Emmanuel Macron est-il parvenu, lors de son allocution du 19 novembre au congrès des maires, à recoller les morceaux avec les élus locaux ?
L’enjeu n’est pas de recoller les morceaux, mais de cultiver une relation de proximité. Le Président de la République a pu mesurer, à l’occasion du grand débat, l’importance de son lien avec les élus locaux pour notre cohésion nationale.
Mais quelle est, au fond la philosophie du Président de la République à l’égard de ce qu’on appelle aujourd’hui « les territoires ? Est-il girondin ou jacobin ?
Emmanuel Macron est en même temps girondin et jacobin. Nous, Français, aimons bien les injonctions paradoxales… Les élus locaux sont d’ailleurs à l’image de la population. Emmanuel Macron a raison : nous voulons toujours plus de libertés locales, tout en attendant presque toujours tout de l’Etat. Mais chacun gagnerait à plus de clarté. Nous allons voir ce que le gouvernement va mettre sur la table… Sur le plan de la philosophie, j’attends une loi Macron des territoires, sur le modèle de la loi Macron de 2015 qui avait pour but de déverrouiller le système et de donner des champs nouveaux d’initiative. Je me méfie d’un législateur qui organiserait les choses de manière obligatoire. Je crois à une France à la carte. Il devrait y avoir des territoires, comme celui que je connais le moins mal, la Bretagne, où la région espère des compétences qu’elle n’a pas aujourd’hui et d’autres, comme le Cantal, où le département est moteur en raison de son éloignement dans cette grande région. Je suis favorable à une capacité d’auto organisation des territoires.

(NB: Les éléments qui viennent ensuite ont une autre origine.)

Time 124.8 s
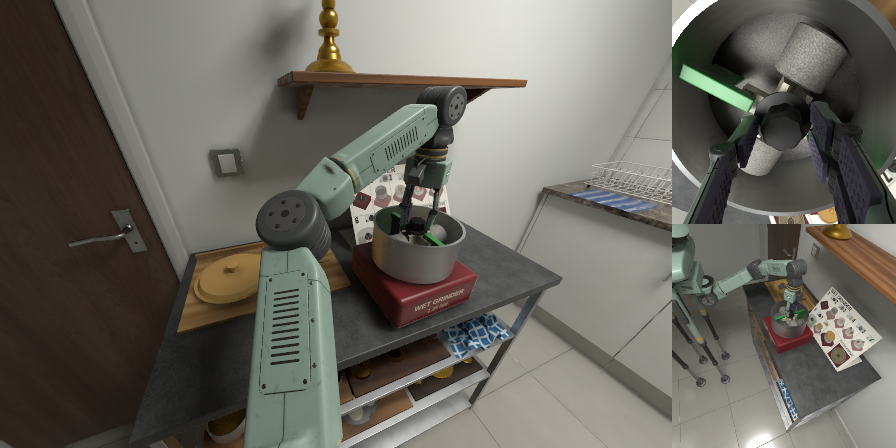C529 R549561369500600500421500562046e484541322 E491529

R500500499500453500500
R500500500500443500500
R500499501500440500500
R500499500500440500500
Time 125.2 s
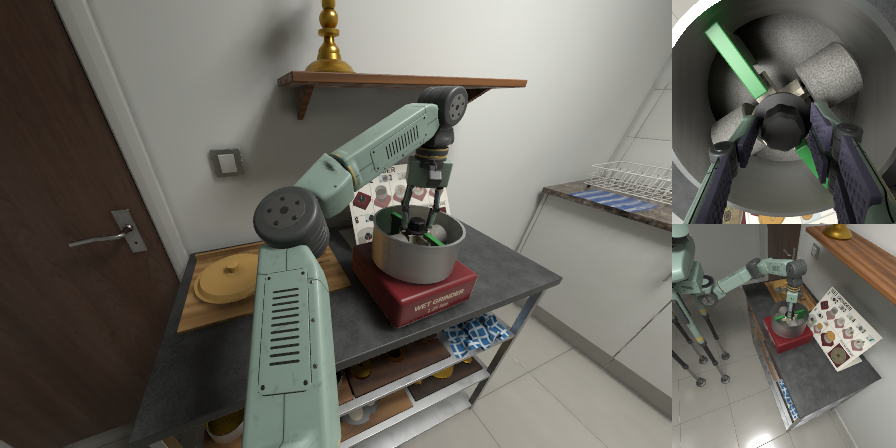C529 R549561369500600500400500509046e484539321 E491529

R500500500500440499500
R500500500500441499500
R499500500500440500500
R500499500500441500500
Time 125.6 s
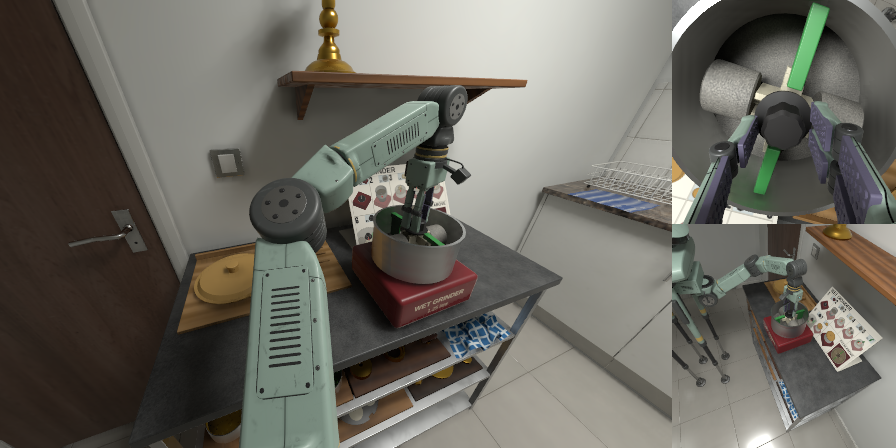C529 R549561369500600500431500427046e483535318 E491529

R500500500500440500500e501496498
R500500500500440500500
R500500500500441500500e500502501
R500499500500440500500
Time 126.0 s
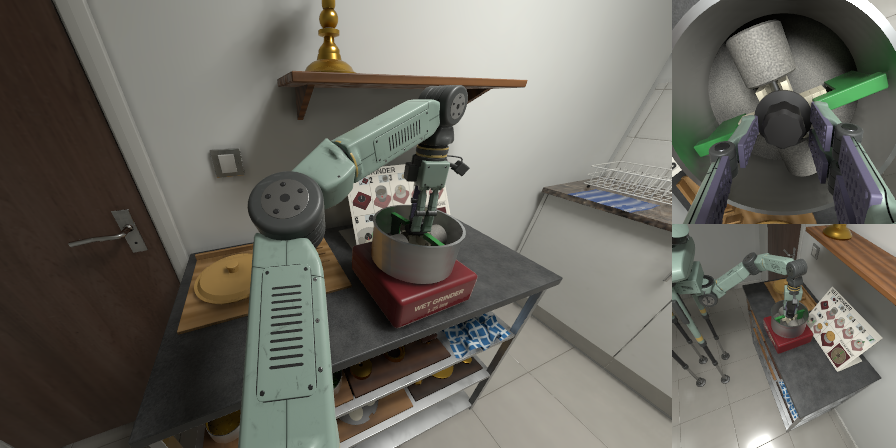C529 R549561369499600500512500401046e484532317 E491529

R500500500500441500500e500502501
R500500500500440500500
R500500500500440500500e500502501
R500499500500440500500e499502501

Est-il possible d’avancer vers la différenciation territoriale sans en passer par une révision constitutionnelle ?
Si on faisait à cadre constitutionnel constant tout ce qui est possible pour libérer les énergies locales et organiser l’Etat, on ferait de grands pas. Nous avons trop tendance à considérer que dès qu’il y a un problème, il faut faire une loi. Vu le nombre de lois, il ne devrait plus y avoir de problème… L’un des grands défauts de la loi NOTRe, que j’ai votée, je l’admets, c’est cela.
Comment expliquez-vous que le projet de loi « Engagement et proximité », qui se voulait à l’origine si consensuel pour assouplir la loi NOTRe, suscite autant de tirages du côté du Sénat ?
La vie parlementaire n’est pas un long fleuve tranquille. Tout le monde a envie d’exister un peu. A la veille du congrès des maires, il y a eu un clapotis médiatique… Je comprends que le Sénat se préoccupe de son corps électoral, les maires. Les enjeux territoriaux ne sont cependant pas son monopole. L’Assemblée nationale, dans notre Constitution, a toujours le dernier mot. Mais je suis prêt à prendre le pari qu’il y aura un accord sur ce texte.
Etes-vous prêt à bouger sur le transfert de la compétence eau et assainissement dont la Haute-Assemblée fait un casus belli ?
C’est un sujet récurrent qui est devenu obsessionnel et totémique. Le ministre Lecornu a proposé une solution très ingénieuse qui consiste à dire que les intercommunalités de communes, quoique détentrices de cette compétence, puissent envisager de la subdéléguer. Chez moi, à Motreff, la commune pourra garder sa régie où l’eau est deux fois moins chère qu’ailleurs dans la communauté de communes du Poher. De manière générale, l’intercommunalité n’a de sens que lorsqu’elle repose plus sur une logique de projet territorial que de guichet mutualisé. Je crois avant tout en la liberté et en la responsabilité démocratique.
Est-ce que cela passe par l’élection au suffrage universel direct sans fléchage des élus intercommunaux qui ont été dotés de larges prérogatives ?
J’ai longtemps pensé que c’était le mouvement naturel vers lequel il fallait aller. Je suis aujourd’hui plus réservé. Il faut faire attention que les maires n’aient pas le sentiment que, dans le cadre de ce mode de scrutin, ce serait la ville la plus peuplée qui l’emporterait. Pour l’élection au suffrage universel direct des intercommunalités, il est à la fois trop tard et trop tôt.